Epcoritamab Induces in Vitro-Derived Terminally Differentiated Exhausted T Cells to Kill B Cells

Background: Exhausted T cells (T_ex) are defined by reduced effector function, yet retain responsiveness to certain immunotherapies including checkpoint inhibitors. Epcoritamab, a bispecific antibody targeting CD3 on T cells and CD20 on B cells, engages and redirects T cells to kill malignant B cells in relapsed/refractory (R/R) diffuse large B-cell lymphoma and R/R follicular lymphoma. This study evaluated the ability of epcoritamab to activate in vitro-derived T_ex cells to target and kill CD20-expressing B cells.

Methods: CD3⁺ T cells and CD20⁺ B cells were isolated from healthy donors. T cells underwent 2 cycles of stimulation during a 120-hour incubation in vitro using anti-CD3/CD28 antibodies to mimic chronic T-cell activation and induce T-cell exhaustion. Non-exhausted or in vitro-derived T_ex cells were co-cultured with B cells at a 2:1 ratio in an allogeneic mixed lymphocyte reaction. Cell activation, functional status, and cytotoxic activity were assessed using flow cytometry and cytokine profiling panels. Peripheral blood mononuclear cells (PBMCs) collected at baseline from patients with aggressive non-Hodgkin lymphoma (aNHL) enrolled in the EPCORE NHL-1 study, commercially sourced PBMCs from apparently healthy donors, and commercially sourced PBMCs from patients with multiple solid tumor types were profiled using a T-cell immune-phenotyping panel to characterize peripheral immune fitness.

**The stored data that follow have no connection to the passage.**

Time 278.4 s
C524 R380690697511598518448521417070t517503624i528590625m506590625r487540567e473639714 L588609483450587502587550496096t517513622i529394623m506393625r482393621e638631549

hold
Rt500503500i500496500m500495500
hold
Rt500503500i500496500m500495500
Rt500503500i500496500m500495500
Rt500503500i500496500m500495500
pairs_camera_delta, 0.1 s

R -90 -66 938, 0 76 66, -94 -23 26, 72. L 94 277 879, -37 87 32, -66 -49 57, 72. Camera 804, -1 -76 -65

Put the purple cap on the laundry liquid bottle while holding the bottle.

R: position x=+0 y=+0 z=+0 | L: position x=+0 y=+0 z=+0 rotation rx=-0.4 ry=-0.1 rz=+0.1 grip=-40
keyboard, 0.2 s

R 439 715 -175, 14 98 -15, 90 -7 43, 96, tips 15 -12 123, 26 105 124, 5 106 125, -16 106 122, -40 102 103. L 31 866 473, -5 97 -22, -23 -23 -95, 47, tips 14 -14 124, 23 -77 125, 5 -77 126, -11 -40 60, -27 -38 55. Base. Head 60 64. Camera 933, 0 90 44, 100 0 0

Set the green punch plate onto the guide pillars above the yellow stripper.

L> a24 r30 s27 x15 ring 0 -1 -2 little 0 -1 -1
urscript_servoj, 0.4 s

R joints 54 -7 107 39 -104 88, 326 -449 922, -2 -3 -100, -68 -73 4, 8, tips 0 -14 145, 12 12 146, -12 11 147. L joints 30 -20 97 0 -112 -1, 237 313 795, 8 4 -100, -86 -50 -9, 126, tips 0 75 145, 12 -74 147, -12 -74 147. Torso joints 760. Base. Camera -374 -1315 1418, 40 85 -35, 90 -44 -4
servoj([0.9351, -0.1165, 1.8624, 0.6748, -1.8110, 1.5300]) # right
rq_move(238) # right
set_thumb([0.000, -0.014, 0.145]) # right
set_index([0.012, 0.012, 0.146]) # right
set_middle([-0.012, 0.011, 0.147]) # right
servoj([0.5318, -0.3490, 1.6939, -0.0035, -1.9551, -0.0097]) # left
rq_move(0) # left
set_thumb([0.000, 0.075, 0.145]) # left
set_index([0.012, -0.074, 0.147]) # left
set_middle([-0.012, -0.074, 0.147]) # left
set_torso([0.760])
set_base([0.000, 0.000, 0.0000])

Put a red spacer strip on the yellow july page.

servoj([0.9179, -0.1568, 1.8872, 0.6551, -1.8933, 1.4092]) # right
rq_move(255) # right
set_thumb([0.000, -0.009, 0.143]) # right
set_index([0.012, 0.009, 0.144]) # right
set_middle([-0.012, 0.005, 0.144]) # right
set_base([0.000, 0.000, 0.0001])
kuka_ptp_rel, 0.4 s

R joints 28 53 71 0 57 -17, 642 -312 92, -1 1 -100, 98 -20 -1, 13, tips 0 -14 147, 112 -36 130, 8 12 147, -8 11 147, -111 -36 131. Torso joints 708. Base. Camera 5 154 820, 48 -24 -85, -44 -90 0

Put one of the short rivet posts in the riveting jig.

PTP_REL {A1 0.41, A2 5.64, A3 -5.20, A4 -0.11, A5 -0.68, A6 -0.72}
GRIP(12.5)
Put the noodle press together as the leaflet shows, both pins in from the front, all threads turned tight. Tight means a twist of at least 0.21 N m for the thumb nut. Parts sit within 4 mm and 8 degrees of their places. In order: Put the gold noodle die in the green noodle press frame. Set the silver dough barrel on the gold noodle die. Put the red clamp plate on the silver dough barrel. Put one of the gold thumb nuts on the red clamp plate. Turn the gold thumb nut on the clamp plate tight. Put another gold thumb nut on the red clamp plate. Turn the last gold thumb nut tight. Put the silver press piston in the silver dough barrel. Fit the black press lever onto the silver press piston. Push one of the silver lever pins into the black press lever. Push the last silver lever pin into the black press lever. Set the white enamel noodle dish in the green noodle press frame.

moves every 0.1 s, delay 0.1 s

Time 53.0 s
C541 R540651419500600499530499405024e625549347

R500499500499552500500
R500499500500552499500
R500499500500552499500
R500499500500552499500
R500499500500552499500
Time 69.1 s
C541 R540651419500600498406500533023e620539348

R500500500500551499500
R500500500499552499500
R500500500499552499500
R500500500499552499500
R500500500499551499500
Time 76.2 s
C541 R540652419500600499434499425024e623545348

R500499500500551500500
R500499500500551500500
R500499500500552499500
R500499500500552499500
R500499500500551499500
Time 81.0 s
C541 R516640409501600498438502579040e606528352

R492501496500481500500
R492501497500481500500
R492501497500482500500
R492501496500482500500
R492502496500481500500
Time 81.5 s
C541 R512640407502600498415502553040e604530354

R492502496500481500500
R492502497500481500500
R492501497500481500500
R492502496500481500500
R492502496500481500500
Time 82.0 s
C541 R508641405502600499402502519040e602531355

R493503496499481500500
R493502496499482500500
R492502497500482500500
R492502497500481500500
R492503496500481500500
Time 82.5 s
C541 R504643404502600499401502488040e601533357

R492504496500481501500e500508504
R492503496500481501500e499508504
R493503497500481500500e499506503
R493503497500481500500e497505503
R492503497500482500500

Results: Patients from EPCORE NHL-1 with R/R aNHL had increased levels of peripheral T cells expressing markers associated with reduced cell function compared with healthy donors and patients with solid tumors. To investigate whether epcoritamab can activate T_ex cells, an in vitro T_ex-cell assay was utilized. Following repeated CD3/CD28 co-stimulation, in vitro-derived T_ex cells showed increased surface expression of PD-1, TIM-3, and LAG-3, with a concomitant hyporesponsive cytokine response (IFNγ/TNFα/IL-2) and reduced proliferation (Ki67) associated with T-cell dysfunction. T_ex cells also exhibited a gene expression profile similar to terminally differentiated T_ex cells with elevated levels of HAVCR2 and lower levels of TCF7, a gene highly expressed in precursor T_ex cells and downregulated as T_ex cells differentiate. Epcoritamab treatment in vitro significantly enhanced the cytotoxic activity of these T_ex cells against CD20-expressing B cells, induced IFN-γ secretion, and promoted T_ex-cell activation, demonstrating the capacity of T_ex cells to kill in a dose-dependent manner. Unexpectedly, T_ex cells showed more rapid B-cell depletion compared with non-exhausted T cells when treated with epcoritamab. Although the T_ex cells induced superior B-cell killing at 24 hours, greater T_ex-cell death was also observed over 96 hours compared with non-exhausted T cells, suggesting T_ex cells may be rapidly depleted after killing target cells.

Conclusion: Patients from EPCORE NHL-1 with R/R aNHL showed elevated levels of markers associated with exhaustion at baseline. An in vitro T_ex-cell assay demonstrated epcoritamab can effectively harness the cytotoxic potential of in vitro-derived T_ex cells to target and eliminate CD20-expressing B cells. Ongoing studies are investigating the capacity of T_ex cells to kill tumor cells in vitro. Taken together, these findings highlight the therapeutic potential of epcoritamab in inducing T_ex cell-mediated killing for the treatment of B-cell malignancies.